Wagenlehner FM, van Oostrum E, Tenke P, et al. 

Eur Urol. 2013;63:521-527

The Global Prevalence Study of Infections in Urology examined the infective complications after prostate biopsy in 84 centers spanning five continents. The goal was to determine the prevalence of infection, as well as to identify specific risk factors. The investigators used an internet-based platform to collect data on baseline patient characteristics and follow-up data during the 2 weeks after biopsy, including urinary tract infection (UTI), hospital admission, urine cultures, and antibiotic treatment. 

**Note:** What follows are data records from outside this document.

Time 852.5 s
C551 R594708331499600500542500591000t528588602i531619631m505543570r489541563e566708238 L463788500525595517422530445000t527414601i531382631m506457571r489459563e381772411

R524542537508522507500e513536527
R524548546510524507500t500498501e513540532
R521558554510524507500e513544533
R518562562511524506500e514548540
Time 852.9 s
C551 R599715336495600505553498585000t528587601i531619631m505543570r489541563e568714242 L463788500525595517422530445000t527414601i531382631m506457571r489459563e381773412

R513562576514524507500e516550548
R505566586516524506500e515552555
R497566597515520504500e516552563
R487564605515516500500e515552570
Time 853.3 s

Overall, 702 men were included in the database. The vast majority (97.4%) underwent transrectal biopsy and received fluoroquinolone prophylaxis (90.8%). Postbiopsy follow-up data were available for 521 of the participants; 27 developed a symptomatic UTI (5.2%). Within this group, 16 required hospitalization (3.1%), and 10 of the UTIs were culture-positive. E coli was the isolated organism in 8 of the 10 cultures, and all 8 were resistant to fluoroquinolones. Statistical analysis did not reveal any subgroups at higher risk of developing infection. Parameters assessed included age, prostate size, PSA, history of UTI, preoperative bowel preparation, antibiotic prophylaxis, fluoroquinolone prophylaxis, and repeat biopsy. 

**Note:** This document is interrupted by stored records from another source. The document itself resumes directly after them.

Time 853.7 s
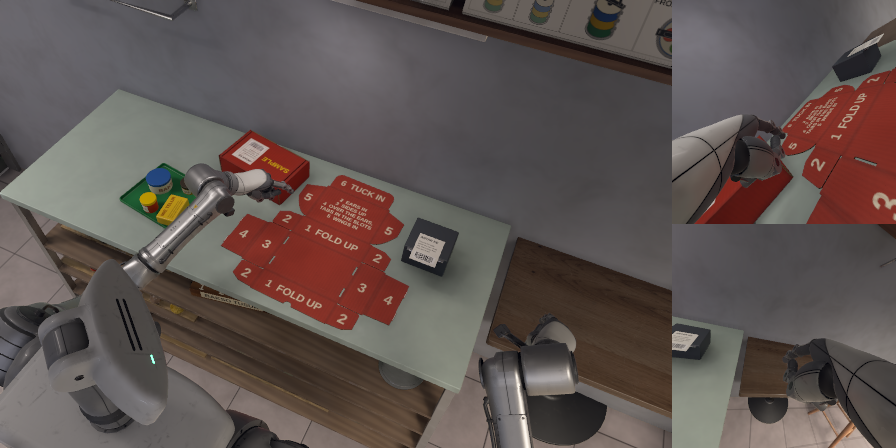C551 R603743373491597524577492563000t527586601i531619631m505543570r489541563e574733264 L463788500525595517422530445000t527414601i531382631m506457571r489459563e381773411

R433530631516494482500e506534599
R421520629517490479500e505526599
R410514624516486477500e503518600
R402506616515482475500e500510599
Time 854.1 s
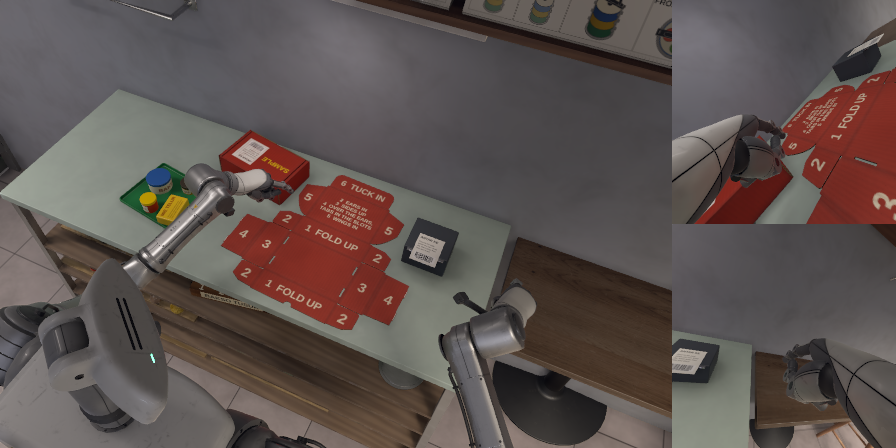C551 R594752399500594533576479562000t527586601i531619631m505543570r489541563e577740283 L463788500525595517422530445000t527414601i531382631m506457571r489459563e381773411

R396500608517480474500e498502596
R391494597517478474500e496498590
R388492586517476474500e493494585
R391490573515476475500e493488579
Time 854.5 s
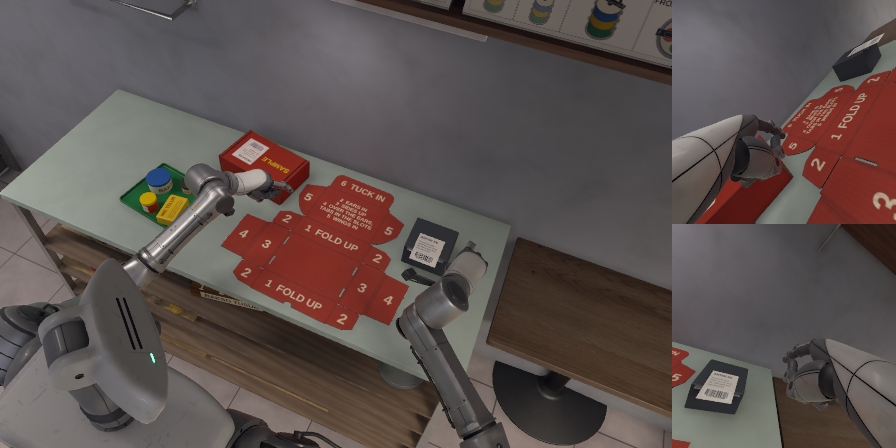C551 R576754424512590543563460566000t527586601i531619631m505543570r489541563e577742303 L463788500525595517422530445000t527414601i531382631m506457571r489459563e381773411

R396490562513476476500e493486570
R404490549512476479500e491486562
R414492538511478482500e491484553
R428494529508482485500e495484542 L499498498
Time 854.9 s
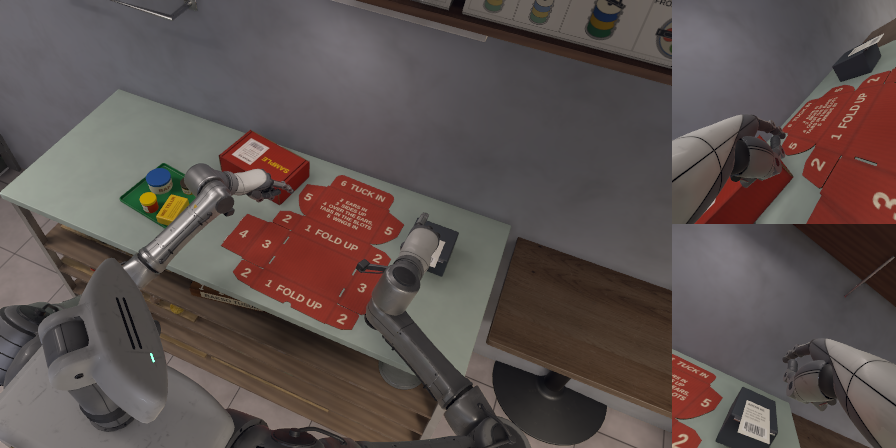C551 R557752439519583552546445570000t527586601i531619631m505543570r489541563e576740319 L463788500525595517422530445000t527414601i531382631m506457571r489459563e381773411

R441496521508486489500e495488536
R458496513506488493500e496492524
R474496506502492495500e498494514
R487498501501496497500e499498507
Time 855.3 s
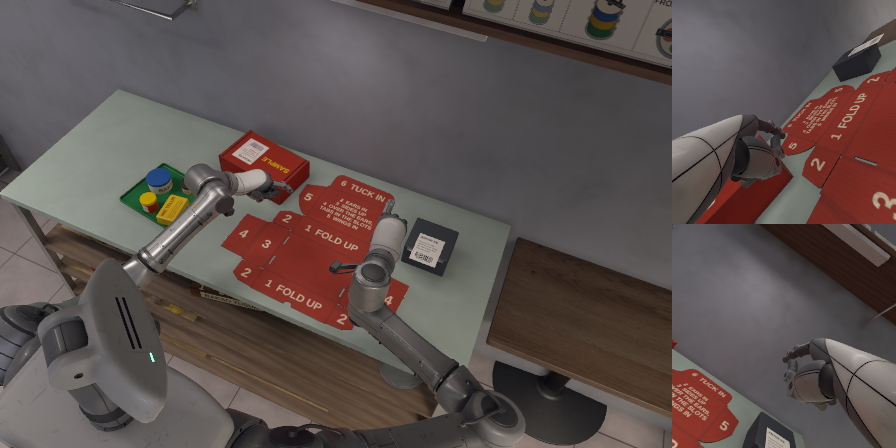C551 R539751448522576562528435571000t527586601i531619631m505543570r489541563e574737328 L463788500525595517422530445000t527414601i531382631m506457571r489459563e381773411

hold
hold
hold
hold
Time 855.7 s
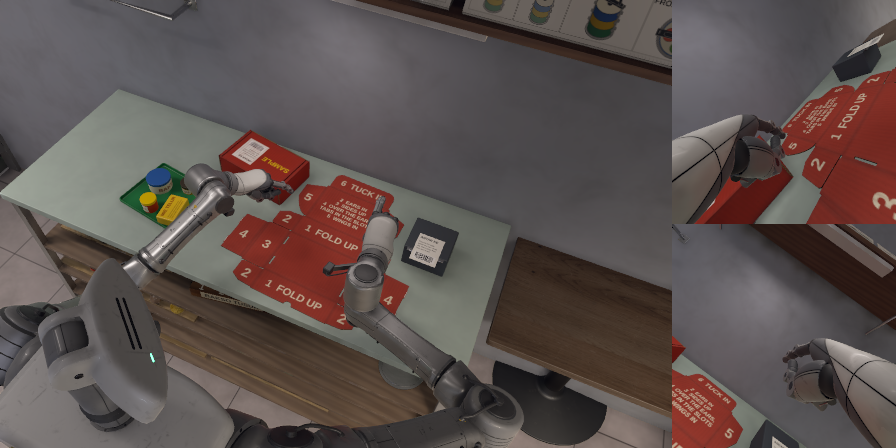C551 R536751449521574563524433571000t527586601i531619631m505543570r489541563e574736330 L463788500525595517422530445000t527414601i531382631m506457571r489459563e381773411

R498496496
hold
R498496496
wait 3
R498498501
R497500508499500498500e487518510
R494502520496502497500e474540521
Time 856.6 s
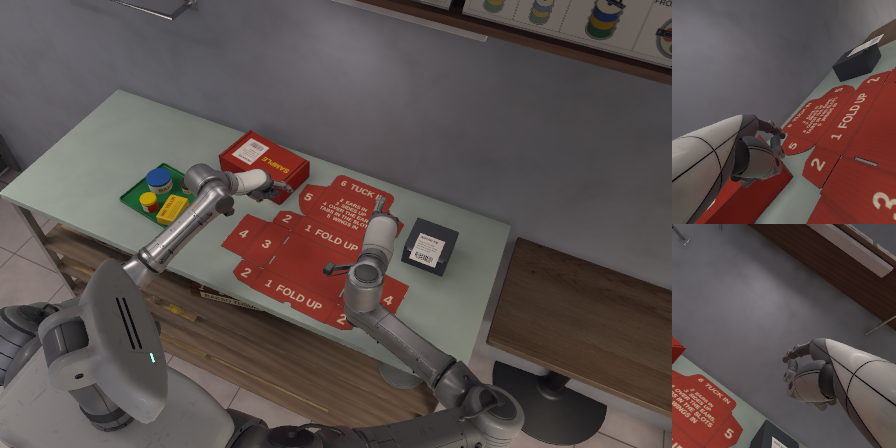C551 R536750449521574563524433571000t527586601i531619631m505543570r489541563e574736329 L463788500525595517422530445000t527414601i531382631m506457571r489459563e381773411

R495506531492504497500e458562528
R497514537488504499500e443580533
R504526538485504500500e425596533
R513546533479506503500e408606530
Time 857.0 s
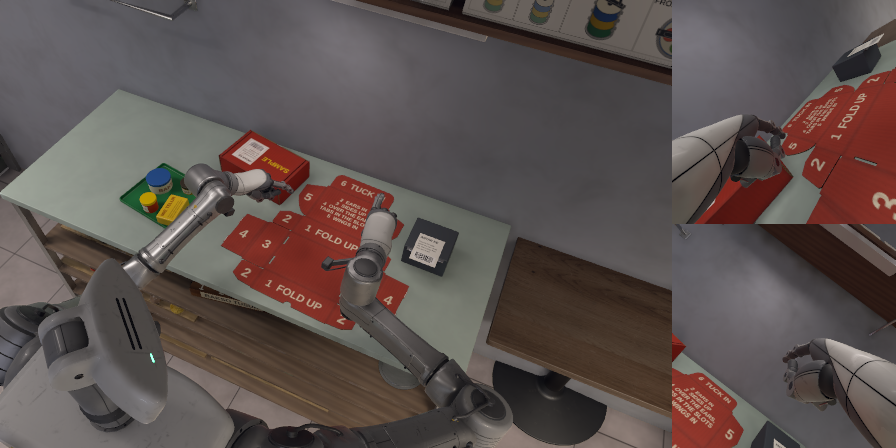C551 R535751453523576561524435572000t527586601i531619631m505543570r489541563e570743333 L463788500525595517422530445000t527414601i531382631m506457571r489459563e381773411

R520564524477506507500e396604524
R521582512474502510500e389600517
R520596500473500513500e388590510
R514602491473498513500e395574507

This study is unique as it offers a glimpse at biopsy-related infections across a very broad geographic area. Limitations of this study are rooted in its design. As the authors note, the cross-sectional nature of the study precluded the ability to analyze any changes in infective patterns over time. Furthermore, each site only contributed a median of four evaluable patients per year, and 2-week outcomes were only available in 74.2% of patients. Overall, the small sample size in many subgroups limited the statistical power to evaluate risk factors.

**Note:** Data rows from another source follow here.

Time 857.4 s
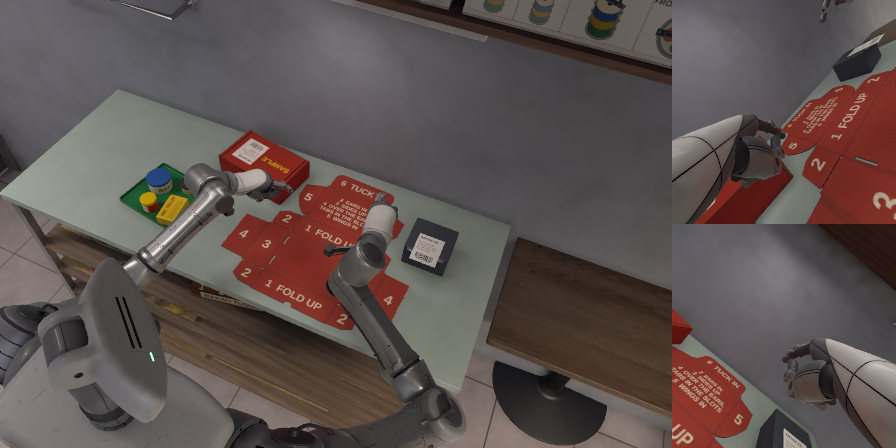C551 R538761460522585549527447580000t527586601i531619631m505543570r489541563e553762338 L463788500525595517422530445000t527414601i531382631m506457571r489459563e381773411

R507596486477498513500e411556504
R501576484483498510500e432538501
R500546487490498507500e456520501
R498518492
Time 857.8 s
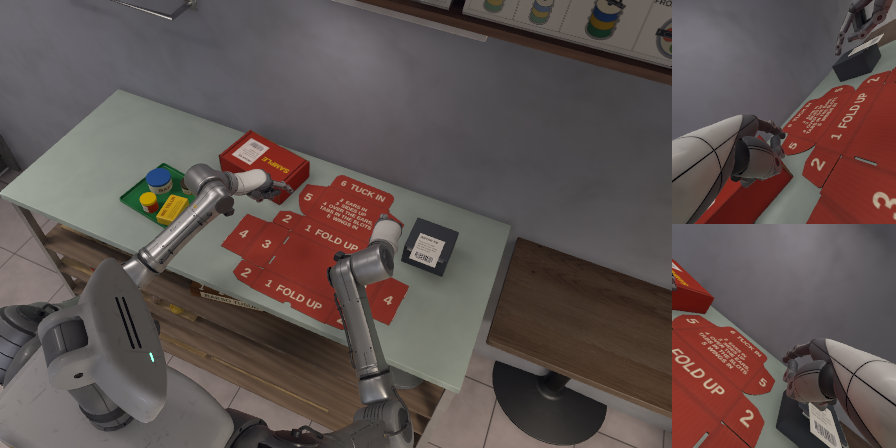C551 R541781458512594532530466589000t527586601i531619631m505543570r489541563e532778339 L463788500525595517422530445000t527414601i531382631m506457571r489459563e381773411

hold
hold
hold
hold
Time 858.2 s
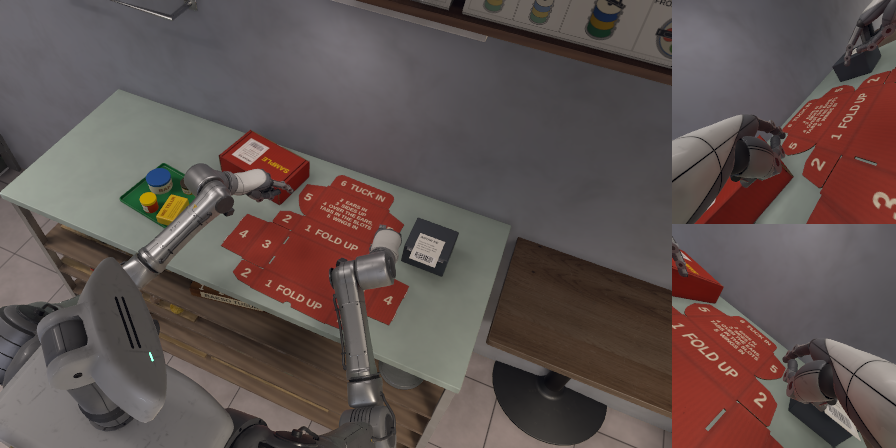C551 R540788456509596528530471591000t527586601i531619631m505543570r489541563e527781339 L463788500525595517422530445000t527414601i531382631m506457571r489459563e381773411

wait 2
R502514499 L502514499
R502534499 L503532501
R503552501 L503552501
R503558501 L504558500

 Both of these studies provide unique epidemiologic data on the prevalence of infections after prostate biopsy. They confirm that postbiopsy, infection-related hospitalizations are, in fact, a serious concern that must be discussed with patients undergoing the procedure. The majority of patients in both the Michigan and global surveys still receive fluoroquinolones as prophylaxis, but increases in resistance may require a shift in the protocol moving forward. Additional studies are necessary to examine the cost effectiveness of alternative options, such as expanded prophylaxis and targeted prophylaxis using rectal swab cultures.

References

1. Loeb S, Carter HB, Brendt SI, et al. Complications after prostate biopsy: data from SEER-Medicine. J Urol. 2011;186:1830-1834.
2. American Urological Association: Best Practice Policy Statement on Urologic Surgery Antimicrobial Prophylaxis (2008). www.auanet.org/education/guidelines/antimicrobial-prophylaxis.cfm. Accessed May 2014. 
3. Nam RK, Saskin R, Lee Y, et al. Increasing hospital admission rates for urological complications after transrectal ultrasound guided prostate biopsy. J Urol. 2013;189(suppl):S12-S17. 
4. Womble PR, Dixon MW, Linsell SM,et al.; Michigan Urological Surgery Improvement Collaborative. Infection related hospitalizations after prostate biopsy in a statewide quality improvement collaborative [published online ahead of print December 15, 2013]. J Urol. doi: 10.1016/j.juro.2013.12.026.
5. Wagenlehner FM, van Oostrum E, Tenke P, et al. Infective complications after prostate biopsy: outcome of the Global Prevalence Study of Infections in Urology (GPIU) 2010 and 2011, a prospective multinational multicentre prostate biopsy study. Eur Urol. 2013;63:521-527.